15. I would like to thank Zvi Shefet for sending me a tape in Hebrew of Judith Graf’s testimony, Yad Vashem No. 2978, group 220.
16. These ideas were emphasized by Zvi Shefet during my interview with him in Tel Aviv in 1995.
17. Becoming a mistress of a commander has not necessarily protected women from suffering. In Soviet partisan units, the birth of newborn babies led to their “mysterious” disappearances. One such case is touchingly described by Berk, Destined to Live 163–164; another case was a baby girl born to the Chief of Staff Prognagin and his mistress Irka. They took away the child from her and she was never able to find it. This mother is currently a professor in the United States. I heard about this case from Mina Volkowisky, who met her with the newborn baby in her arms in the forest when she was visiting Sikorski’s Brigade.

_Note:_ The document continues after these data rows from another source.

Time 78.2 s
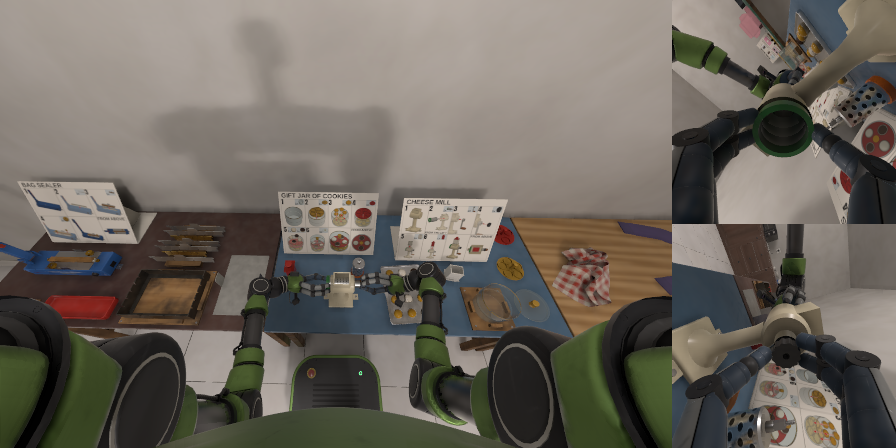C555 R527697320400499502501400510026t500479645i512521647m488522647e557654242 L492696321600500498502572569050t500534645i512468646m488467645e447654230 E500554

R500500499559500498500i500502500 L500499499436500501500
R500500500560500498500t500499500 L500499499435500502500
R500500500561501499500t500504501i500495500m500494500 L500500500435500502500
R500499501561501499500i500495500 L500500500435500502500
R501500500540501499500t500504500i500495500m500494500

18. General Sikorski employed Michael Pertzof as his translator and interpreter. I interviewed Michael Pertzof in Israel in 1995. Pertzof concurs that Sikorski was always drunk. Once he was called by this general in the middle of the night. As usual the general was drunk. The German soldier who was there was on the verge of death. He uttered no words. Michael explained: “The General demanded that I should first talk to the German and then shoot him. It was terrible. He was dead.… yet I had to shoot him … but after that I could not eat, I could not sleep so, if I were to write about something like this? Would anybody believe me?”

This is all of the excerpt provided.